= Deng Zilong =

Chinese general (1531–1598)

Deng Zilong (鄧子龍, 1531–1598) was a military commander for Ming dynasty China. His courtesy name was "Wuqiao" (武橋) and his nickname was the "Tiger Crown Taoist" (虎冠道士). He was born in the Dengjia (Deng family) village of Jiangxi province. He was most famously remembered for part taking in the Imjin War's final showdown, the Battle of Noryang, where he was killed alongside Korean war hero Yi Sun-Sin.

Deng first rose to prominence while subduing a rebellion within his home province during the reign of the Jiajing Emperor. After that, he was assigned to a command post in Guangdong province.

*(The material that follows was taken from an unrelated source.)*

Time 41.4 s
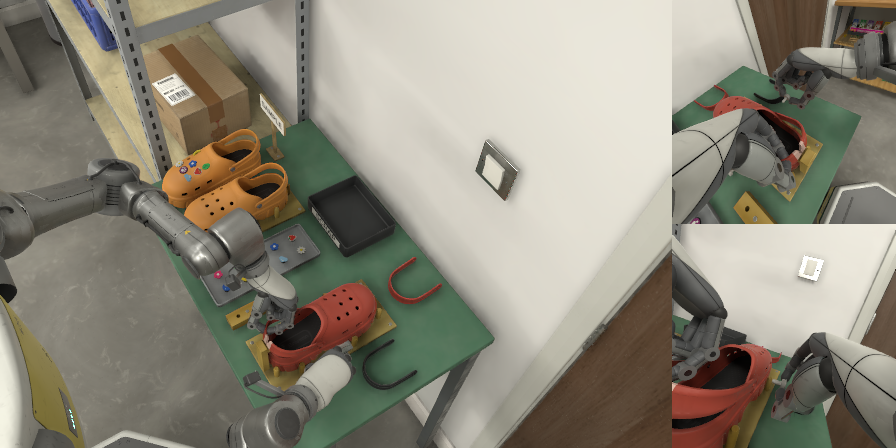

His most notable accomplishment in his military career was his efforts against the Burmese armies of the Taungoo dynasty during the reign of the Burmese king Nanda Bayin, who had repeatedly harassed the Southwestern borders of the Ming dynasty during the 1580s-90s. Deng's forces were often unruly, and gotten into incidents where they had brawls against other Ming forces and among each other. He was relieved of his position in 1583, before being reinstated some 7 years after that, though he continued to run into troop discipline problems and was fired and reinstated several times during his career.

In 1598, he was called upon to join the Ming efforts in Korea, and was given the title of vice admiral of the Ming navy. He took part in the Battle of Noryang at an elderly age, and was killed in action alongside Korean Admiral Yi Sun-Sin. The Korean court honored him greatly after the war, building temples in his name in Korea.